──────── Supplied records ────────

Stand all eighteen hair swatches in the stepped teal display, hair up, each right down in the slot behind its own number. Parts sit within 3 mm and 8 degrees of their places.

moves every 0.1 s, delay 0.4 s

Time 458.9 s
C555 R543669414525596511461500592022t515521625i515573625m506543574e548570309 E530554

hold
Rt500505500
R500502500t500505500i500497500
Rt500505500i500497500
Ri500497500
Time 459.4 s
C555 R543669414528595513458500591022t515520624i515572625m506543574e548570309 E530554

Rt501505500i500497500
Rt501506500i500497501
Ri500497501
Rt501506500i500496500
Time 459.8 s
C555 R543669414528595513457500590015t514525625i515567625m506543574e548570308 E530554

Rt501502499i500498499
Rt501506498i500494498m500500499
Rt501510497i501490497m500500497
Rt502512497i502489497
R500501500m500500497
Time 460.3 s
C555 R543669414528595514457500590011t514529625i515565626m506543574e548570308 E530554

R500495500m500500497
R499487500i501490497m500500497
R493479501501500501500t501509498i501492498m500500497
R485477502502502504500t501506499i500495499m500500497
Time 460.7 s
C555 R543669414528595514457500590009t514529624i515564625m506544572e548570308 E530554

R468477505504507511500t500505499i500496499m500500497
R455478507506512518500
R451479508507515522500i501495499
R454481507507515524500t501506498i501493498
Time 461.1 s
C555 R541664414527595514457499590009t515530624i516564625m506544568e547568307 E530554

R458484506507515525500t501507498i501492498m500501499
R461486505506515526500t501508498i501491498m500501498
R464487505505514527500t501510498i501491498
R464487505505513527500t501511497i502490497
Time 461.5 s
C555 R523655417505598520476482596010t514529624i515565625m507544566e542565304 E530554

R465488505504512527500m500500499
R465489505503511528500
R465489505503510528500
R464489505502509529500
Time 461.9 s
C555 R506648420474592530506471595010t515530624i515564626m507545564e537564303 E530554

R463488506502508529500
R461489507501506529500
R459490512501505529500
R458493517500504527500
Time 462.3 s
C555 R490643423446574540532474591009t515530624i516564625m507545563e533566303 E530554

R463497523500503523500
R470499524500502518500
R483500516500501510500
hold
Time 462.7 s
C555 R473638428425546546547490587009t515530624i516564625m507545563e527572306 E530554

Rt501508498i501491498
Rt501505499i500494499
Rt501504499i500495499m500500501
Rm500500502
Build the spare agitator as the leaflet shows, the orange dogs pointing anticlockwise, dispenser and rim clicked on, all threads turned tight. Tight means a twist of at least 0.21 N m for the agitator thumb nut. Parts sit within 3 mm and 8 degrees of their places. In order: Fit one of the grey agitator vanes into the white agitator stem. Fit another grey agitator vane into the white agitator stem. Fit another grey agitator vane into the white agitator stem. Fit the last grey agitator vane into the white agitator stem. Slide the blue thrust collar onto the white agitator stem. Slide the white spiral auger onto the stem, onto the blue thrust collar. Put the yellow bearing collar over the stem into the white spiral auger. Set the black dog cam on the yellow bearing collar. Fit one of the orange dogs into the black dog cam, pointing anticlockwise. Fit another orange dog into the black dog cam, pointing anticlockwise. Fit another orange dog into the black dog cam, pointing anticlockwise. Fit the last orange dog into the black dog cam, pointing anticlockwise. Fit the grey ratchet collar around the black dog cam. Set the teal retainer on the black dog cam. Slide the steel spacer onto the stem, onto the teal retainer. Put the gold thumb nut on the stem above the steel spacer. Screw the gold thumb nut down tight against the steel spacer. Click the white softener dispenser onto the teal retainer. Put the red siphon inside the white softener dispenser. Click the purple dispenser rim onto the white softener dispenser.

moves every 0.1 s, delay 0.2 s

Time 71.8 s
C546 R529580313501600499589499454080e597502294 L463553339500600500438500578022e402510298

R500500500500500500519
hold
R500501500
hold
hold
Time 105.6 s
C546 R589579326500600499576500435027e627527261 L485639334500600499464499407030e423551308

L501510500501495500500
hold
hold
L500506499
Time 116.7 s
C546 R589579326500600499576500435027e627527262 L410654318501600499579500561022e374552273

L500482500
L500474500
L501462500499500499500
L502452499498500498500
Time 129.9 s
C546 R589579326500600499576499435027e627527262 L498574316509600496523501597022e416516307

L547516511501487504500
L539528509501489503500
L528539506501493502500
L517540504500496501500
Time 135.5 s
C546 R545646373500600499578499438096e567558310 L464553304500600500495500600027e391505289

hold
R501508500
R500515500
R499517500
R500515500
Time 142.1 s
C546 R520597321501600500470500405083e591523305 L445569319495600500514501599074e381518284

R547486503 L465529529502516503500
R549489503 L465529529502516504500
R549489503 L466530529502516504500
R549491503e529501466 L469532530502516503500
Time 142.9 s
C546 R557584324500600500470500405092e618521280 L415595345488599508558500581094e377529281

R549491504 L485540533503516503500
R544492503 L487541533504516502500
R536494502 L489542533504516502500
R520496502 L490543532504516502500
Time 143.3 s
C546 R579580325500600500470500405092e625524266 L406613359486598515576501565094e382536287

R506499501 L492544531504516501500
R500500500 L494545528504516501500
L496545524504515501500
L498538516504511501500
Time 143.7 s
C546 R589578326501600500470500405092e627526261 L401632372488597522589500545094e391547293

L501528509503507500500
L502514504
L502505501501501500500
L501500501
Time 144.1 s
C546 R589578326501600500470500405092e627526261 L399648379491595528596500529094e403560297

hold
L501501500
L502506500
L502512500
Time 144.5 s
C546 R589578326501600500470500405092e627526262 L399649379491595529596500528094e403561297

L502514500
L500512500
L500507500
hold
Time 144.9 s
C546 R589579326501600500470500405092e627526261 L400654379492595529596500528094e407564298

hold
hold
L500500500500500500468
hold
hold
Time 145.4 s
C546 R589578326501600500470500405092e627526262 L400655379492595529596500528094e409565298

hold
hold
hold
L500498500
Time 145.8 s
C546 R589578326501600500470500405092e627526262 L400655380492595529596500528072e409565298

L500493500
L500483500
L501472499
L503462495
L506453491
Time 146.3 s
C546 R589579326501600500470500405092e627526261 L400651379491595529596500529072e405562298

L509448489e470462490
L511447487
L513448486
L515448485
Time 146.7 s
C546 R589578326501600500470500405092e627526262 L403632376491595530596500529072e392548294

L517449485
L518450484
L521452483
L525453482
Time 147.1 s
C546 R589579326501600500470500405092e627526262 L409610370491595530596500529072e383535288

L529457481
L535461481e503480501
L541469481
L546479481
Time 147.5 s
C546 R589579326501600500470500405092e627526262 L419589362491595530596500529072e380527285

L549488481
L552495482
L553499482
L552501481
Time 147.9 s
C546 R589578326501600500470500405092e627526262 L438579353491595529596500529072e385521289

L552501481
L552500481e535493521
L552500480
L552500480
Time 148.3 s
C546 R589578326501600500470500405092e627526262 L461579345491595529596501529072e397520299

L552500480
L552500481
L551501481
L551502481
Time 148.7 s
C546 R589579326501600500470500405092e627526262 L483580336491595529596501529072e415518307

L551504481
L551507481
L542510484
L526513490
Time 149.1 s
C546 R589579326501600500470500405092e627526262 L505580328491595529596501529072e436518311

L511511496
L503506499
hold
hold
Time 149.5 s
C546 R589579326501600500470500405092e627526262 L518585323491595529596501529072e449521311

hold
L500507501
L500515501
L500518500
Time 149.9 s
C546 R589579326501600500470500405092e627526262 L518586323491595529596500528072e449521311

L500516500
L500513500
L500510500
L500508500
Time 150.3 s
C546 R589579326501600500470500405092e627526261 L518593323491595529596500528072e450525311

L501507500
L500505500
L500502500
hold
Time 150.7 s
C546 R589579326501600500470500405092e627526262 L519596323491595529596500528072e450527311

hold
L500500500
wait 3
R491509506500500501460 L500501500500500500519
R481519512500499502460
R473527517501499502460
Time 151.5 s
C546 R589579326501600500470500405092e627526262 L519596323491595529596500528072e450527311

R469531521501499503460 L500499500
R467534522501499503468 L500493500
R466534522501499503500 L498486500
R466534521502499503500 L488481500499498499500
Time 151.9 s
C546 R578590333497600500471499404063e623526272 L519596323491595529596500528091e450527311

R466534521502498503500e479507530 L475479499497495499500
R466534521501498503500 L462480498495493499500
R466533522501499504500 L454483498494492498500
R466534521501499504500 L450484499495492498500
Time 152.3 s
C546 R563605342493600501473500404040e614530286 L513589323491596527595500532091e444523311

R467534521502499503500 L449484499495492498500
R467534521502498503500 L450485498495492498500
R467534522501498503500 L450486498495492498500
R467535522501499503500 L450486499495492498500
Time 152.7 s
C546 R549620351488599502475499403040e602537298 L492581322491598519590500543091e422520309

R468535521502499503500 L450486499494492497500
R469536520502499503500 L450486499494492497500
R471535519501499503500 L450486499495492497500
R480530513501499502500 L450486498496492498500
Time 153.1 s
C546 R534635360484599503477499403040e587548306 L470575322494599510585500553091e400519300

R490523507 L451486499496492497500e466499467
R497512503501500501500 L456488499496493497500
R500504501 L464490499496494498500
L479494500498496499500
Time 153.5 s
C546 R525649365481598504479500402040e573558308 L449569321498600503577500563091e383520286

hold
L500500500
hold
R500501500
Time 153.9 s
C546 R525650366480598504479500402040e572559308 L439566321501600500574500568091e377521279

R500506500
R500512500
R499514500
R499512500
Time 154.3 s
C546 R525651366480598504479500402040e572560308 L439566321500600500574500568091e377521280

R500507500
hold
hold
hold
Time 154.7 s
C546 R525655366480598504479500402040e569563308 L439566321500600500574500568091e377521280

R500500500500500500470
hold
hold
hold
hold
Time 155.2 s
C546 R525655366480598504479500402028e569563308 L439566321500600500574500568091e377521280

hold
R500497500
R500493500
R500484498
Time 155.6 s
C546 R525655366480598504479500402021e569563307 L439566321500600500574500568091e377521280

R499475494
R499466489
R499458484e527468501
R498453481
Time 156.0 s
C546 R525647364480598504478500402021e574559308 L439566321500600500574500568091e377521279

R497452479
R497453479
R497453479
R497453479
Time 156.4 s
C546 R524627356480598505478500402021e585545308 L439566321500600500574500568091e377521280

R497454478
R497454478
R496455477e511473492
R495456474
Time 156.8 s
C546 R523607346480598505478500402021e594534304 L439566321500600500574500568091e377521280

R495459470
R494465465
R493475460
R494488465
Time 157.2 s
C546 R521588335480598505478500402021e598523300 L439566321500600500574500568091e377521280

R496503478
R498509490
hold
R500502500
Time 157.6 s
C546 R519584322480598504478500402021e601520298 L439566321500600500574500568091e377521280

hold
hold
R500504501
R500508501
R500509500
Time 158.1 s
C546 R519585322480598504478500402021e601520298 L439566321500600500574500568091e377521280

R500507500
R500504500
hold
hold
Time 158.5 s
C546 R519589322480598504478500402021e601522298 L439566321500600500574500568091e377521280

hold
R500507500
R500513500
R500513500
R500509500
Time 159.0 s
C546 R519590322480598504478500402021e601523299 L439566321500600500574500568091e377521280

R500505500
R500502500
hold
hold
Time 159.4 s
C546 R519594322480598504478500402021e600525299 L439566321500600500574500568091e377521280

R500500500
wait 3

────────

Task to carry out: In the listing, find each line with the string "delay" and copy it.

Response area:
moves every 0.1 s, delay 0.4 s
moves every 0.1 s, delay 0.2 s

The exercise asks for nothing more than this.